Received 25 April 2013; Revised 20 July 2013; Accepted 20 July 2013

Academic Editor: Bilal Alatas

Copyright © 2013 Xiaowei Zhao et al. This is an open access article distributed under the Creative Commons Attribution License, which permits unrestricted use, distribution, and reproduction in any medium, provided the original work is properly cited.

Abstract

Pupylation is one of the most important posttranslational modifications of proteins; accurate identification of pupylation sites will facilitate the understanding of the molecular mechanism of pupylation. Besides the conventional experimental approaches, computational prediction of pupylation sites is much desirable for their convenience and fast speed.

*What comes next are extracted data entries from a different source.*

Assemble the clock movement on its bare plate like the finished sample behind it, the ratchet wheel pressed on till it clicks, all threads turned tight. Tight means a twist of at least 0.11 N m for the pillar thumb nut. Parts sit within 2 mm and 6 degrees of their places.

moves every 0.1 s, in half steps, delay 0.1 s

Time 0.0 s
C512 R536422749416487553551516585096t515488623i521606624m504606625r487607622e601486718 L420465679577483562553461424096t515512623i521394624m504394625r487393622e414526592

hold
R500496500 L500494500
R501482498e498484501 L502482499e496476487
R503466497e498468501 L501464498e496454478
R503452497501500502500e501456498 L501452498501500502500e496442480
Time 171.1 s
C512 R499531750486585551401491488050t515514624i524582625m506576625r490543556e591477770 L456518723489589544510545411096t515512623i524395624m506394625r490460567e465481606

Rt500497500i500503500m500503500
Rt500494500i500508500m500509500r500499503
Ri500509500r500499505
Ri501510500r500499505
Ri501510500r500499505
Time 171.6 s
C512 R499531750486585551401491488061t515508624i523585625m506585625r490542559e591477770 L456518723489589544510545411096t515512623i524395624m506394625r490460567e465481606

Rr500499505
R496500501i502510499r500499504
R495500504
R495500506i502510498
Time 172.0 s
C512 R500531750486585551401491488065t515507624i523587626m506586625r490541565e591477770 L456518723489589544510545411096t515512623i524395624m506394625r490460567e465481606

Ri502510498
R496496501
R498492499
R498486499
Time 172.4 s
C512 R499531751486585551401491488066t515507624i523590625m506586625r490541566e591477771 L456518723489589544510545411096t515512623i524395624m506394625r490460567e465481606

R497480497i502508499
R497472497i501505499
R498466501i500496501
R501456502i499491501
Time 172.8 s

In this study, we developed a novel predictor to predict the pupylation sites. First, the maximum relevance minimum redundancy (mRMR) and incremental feature selection methods were made on five kinds of features to select the optimal feature set. Then the prediction model was built based on the optimal feature set with the assistant of the support vector machine algorithm. As a result, the overall jackknife success rate by the new predictor on a newly constructed benchmark dataset was 0.764, and the Mathews correlation coefficient was 0.522, indicating a good prediction. Feature analysis showed that all features types contributed to the prediction of protein pupylation sites. Further site-specific features analysis revealed that the features of sites surrounding the central lysine contributed more to the determination of pupylation sites than the other sites.